The Court concluded with this statement of the law:

This case was not simply a scenario where one agent introduced a potential buyer to a relatively unique property, generated their interest in the property, secured an offer and another agent then completed the negotiations to the point of sale.

Instead, it was a case where, before the intervention of the second agent, the first agent left the country and could not be contacted leaving the potential purchaser doubting the seller’s bona fides and concluding the transaction was over. The second agent did not just continue the negotiation; they resurrected the transaction, restored trust between the parties and bridged a significant price gap.

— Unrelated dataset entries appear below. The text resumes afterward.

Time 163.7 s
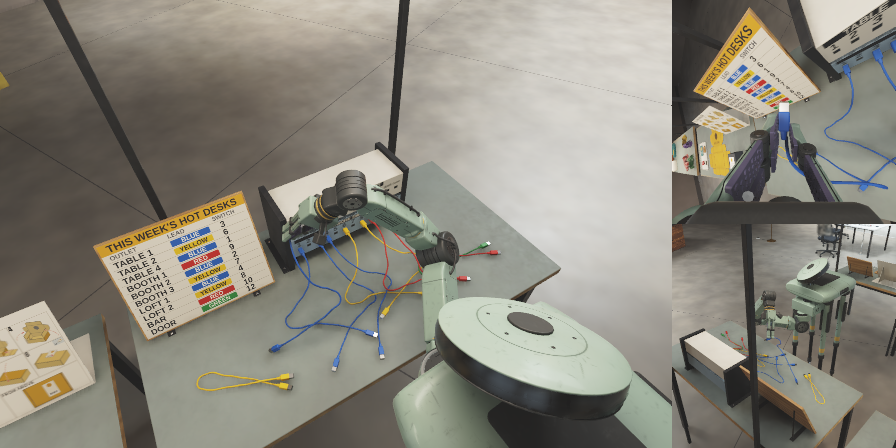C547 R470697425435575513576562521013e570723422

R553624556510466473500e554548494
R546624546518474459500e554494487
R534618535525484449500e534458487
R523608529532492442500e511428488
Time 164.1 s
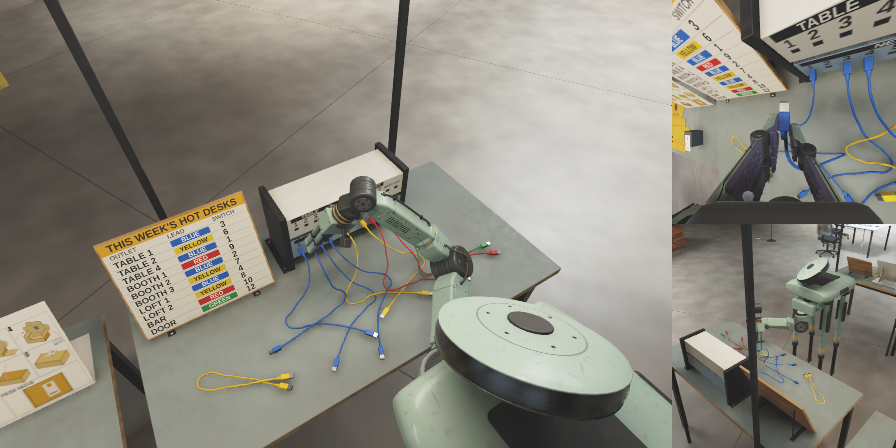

The Court of Appeal rejected Century 21’s claim for commission and dismissed the appeal with costs.

Analysis

The Court of Appeal said that a person must be more than introduced, they must be effectively introduced. By doing so, the Court took a commercial approach – to effectively introduce, the agent must not only find a potential buyer but must also play a role in the negotiations to conclude (or as the Court put it, ‘consummate’) the sale.

Therefore, in situations where a potential buyer has inspected a property through a first agent, but goes on to purchase the property through a second agent, the first agent must demonstrate they did more than record the potential buyer’s details on their list of people who had inspected the property.

The first agent must have submitted an offer to purchase by the potential buyer to the seller and be ready to continue and conclude the negotiations. If so, they may be considered to have effectively introduced the buyer and be entitled to their sales commission.

Century 21 did submit offers but failed in its claim for commission because they were not available to continue and conclude the negotiations.

The advice for real estate agents is to record every offer put to the seller. If the offer is verbal, confirm it by SMS or email. That written record will be invaluable in proving an effective introduction, and therefore an entitlement to commission if the property is sold through another real estate agent. And, the agent must stay contactable and be ready to continue and conclude the negotiations.

The advice for vendors is to include a special condition in the Contract for Sale which provides that the purchaser warrants they have not been introduced to the property through another real estate agent and indemnifies the vendor in the event of a claim for commission.